Pureplay / Site Performance/Optimisation

E-Commerce Websites Are Getting Slower

E-Commerce websites are slowing down

Average loading times have slowed by as much as nine percent since last year, according to a new study by Strangeloop.

Last year the median loading time for an online retail web page was 5.94 seconds, as viewed on Internet Explorer 9. This year, that time has risen to 6.50 seconds, according to a report released by optimisation firm Strangeloop Networks. This data indicates a worrying trend for an e-commerce manager.

The report has been conducted by Strangeloop since 2010. The Vancouver-based firm measured the performance of the top 2,000 e-commerce sites as listed by Alexa Internet, which happens to be an Amazon subsidiary. Strangeloop ran these sites on a simulator that recreates the browsing experience of users from anywhere in the world, using any browser.

Page loading speeds are an integral metric for online retailers to be aware of, as it is proven to have a direct influence on bounce rates and conversions. The fact that websites are slowing down is therefore definite cause for concern, and there’s no easy solution.

E-Commerce website loading times by Strangeloop Networks.

E-Commerce website loading times by Strangeloop Networks.

Strangeloop identifies that among the sampled websites, page sizes have been increasing on average, with larger amounts of high-quality videos, images and advertisements. The report found that the average page size has increased by five percent since last year.

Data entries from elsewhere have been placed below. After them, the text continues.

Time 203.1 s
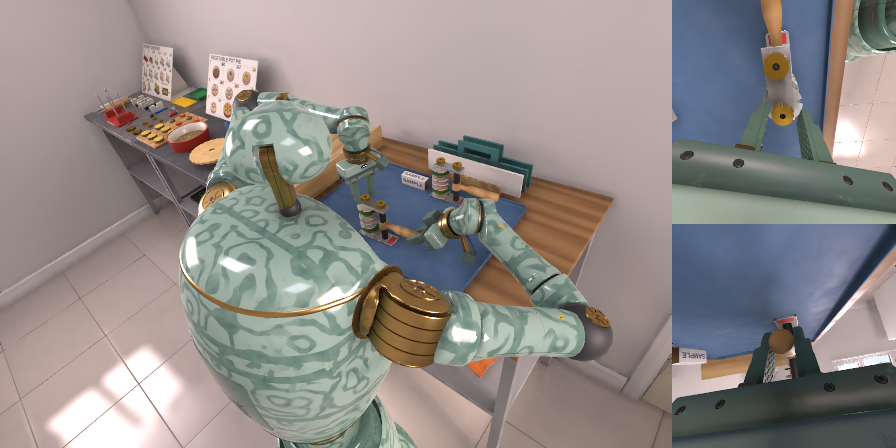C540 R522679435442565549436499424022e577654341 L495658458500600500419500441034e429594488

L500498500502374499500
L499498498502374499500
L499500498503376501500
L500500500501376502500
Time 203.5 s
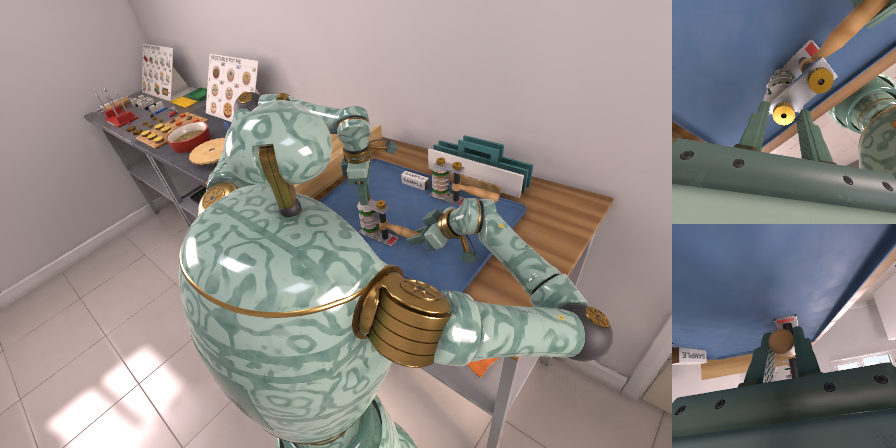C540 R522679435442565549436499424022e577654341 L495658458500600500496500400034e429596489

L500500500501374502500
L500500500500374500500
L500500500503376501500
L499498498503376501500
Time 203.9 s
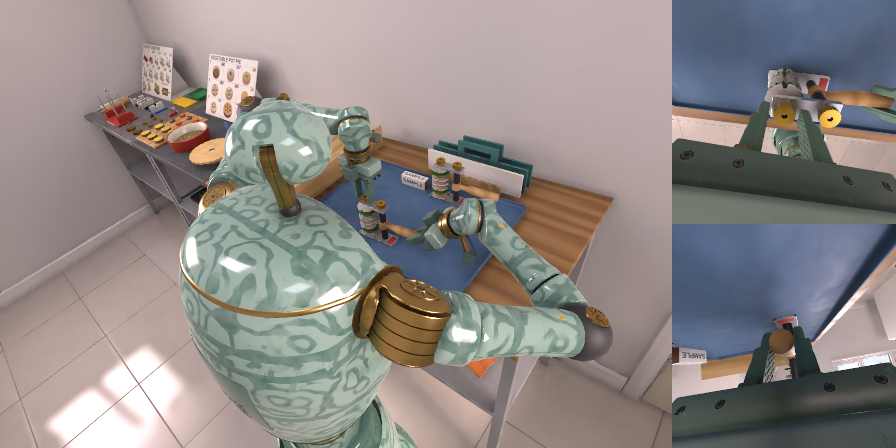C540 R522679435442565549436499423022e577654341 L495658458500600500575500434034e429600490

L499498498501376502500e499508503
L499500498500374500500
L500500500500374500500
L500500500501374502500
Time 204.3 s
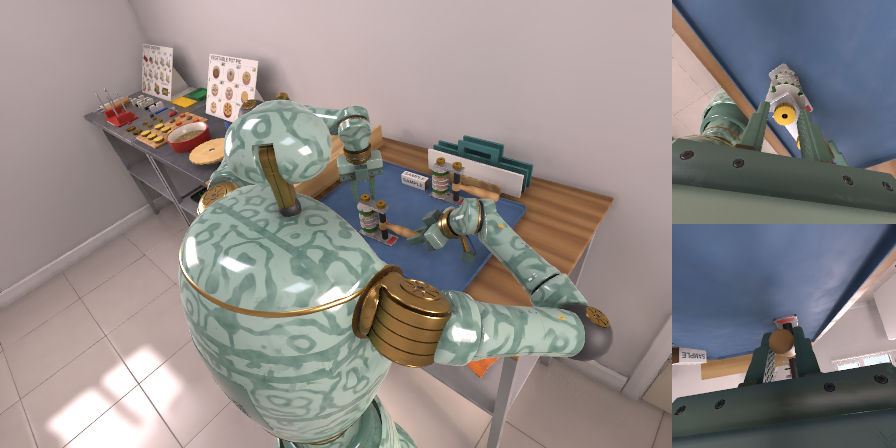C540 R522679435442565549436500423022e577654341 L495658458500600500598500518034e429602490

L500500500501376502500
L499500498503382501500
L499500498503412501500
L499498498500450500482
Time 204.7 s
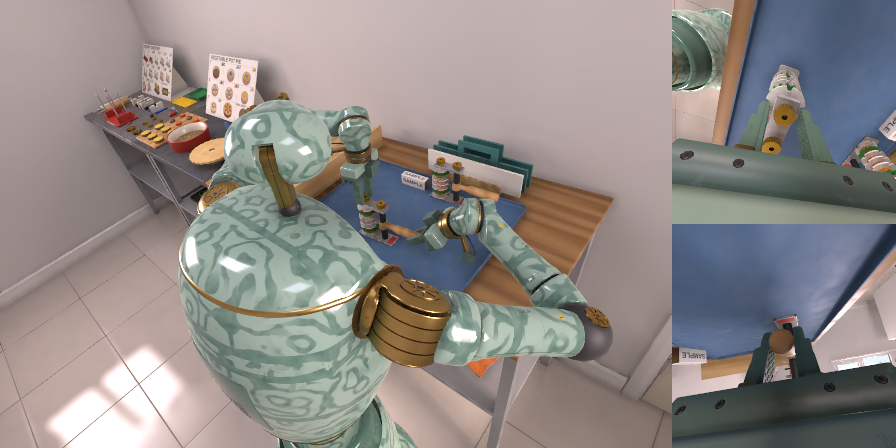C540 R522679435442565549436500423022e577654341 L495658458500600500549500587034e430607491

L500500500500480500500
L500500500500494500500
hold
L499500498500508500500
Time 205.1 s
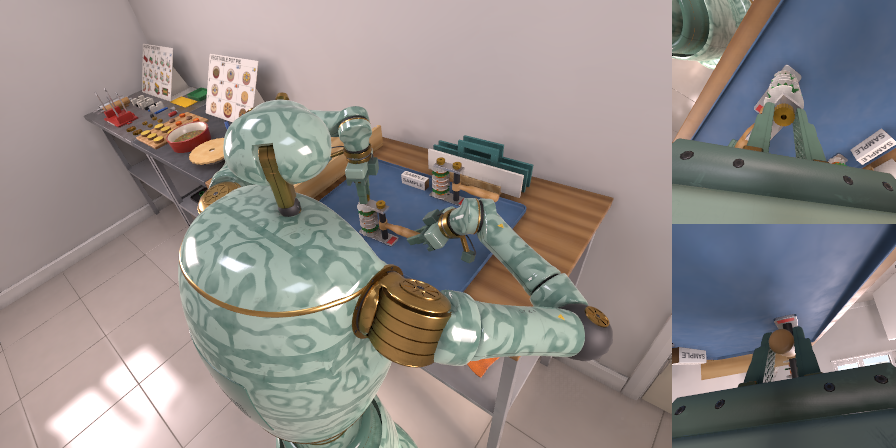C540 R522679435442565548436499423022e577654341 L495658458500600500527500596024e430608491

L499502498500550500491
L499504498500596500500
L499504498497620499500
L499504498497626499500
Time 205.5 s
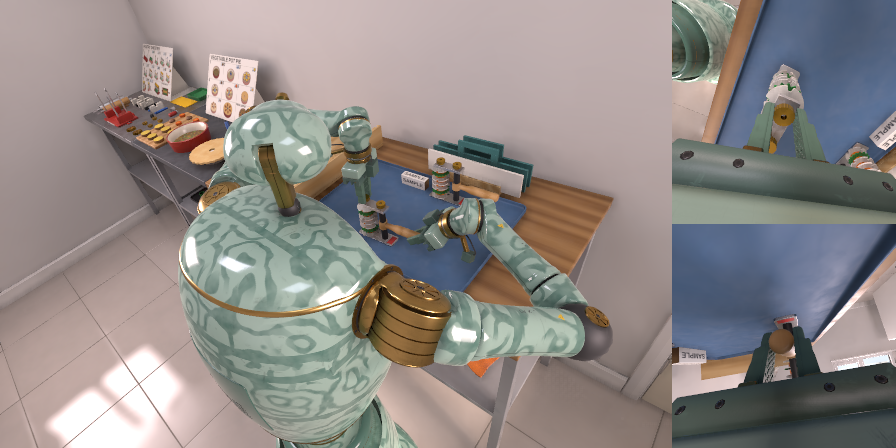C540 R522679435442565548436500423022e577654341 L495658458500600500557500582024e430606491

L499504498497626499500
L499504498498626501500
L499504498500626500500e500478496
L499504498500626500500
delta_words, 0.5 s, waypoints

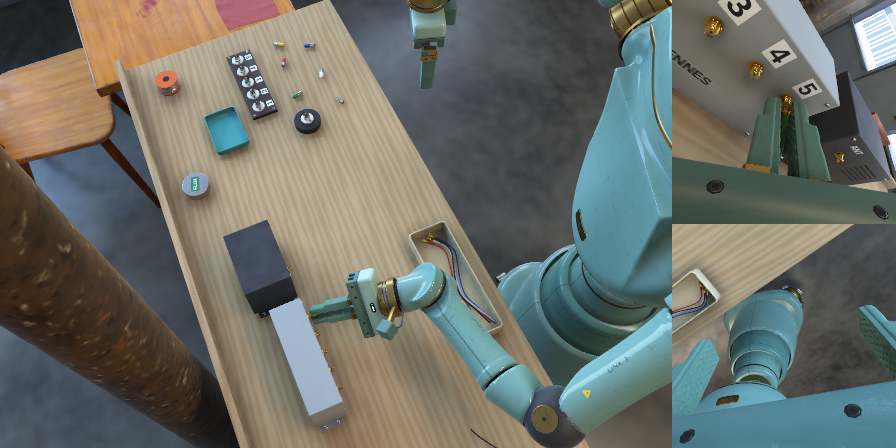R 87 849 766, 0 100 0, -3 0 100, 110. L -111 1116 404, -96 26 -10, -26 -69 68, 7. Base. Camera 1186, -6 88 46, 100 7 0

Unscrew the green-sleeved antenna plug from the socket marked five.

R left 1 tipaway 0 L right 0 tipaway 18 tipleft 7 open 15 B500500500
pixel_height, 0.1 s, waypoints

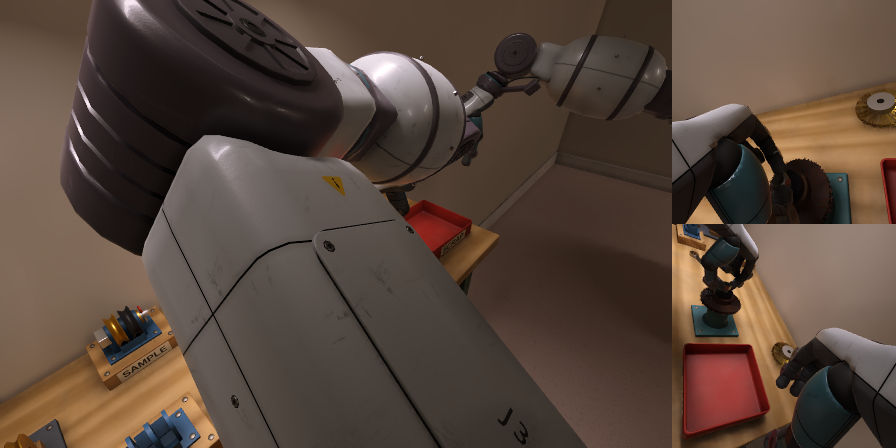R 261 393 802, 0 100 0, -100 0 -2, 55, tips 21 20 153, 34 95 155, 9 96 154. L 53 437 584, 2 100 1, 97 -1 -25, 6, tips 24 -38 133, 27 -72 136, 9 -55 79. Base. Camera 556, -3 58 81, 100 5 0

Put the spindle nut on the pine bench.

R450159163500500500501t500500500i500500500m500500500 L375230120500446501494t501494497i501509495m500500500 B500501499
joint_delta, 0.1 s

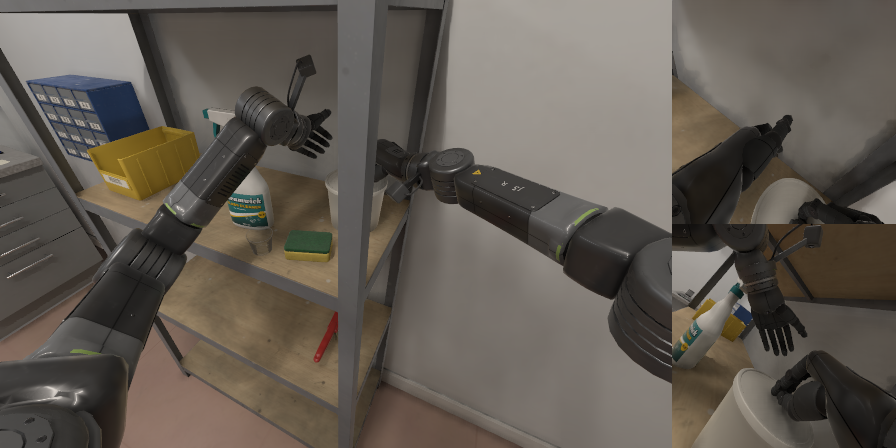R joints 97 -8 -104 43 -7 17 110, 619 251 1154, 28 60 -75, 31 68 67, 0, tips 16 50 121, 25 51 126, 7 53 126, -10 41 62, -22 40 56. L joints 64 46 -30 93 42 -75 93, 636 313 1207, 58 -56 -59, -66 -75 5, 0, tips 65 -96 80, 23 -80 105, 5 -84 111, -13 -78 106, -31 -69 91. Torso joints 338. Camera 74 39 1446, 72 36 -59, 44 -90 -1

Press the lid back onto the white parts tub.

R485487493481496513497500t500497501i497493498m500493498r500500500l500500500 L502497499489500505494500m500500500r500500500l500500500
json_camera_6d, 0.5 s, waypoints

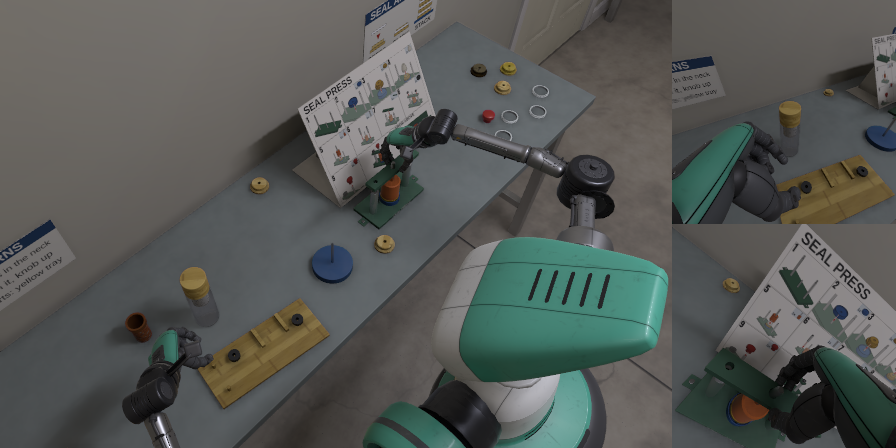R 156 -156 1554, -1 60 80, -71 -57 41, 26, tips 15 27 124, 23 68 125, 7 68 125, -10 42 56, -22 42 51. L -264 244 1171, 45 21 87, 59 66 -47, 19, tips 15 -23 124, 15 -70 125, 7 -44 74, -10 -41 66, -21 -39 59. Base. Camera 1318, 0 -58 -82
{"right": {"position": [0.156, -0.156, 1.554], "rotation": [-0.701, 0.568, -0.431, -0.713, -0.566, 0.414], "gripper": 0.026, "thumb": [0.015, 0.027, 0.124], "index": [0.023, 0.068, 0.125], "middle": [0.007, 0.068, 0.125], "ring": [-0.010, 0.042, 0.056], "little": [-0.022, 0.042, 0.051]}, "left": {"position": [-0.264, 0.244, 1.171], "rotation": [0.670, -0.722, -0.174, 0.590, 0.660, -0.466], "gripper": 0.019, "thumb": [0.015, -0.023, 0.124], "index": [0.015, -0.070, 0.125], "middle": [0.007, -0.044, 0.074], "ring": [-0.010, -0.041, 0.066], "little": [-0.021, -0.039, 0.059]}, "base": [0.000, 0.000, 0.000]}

Joshua Bixby, Strangeloop’s CEO, explains that many e-commerce businesses aren’t maximising their hosting, development and optimisation investments to increase site performance.

“This data tells us that when it comes to performance, many retailers are still leaving money on the table. Site owners should be conducting routine tests across a variety of browsers,” Bixby says. “They should be measuring performance using a variety of metrics, and they need to ensure third-party scripts have been optimised. Implementing these basic performance tenets will drastically improve revenue.”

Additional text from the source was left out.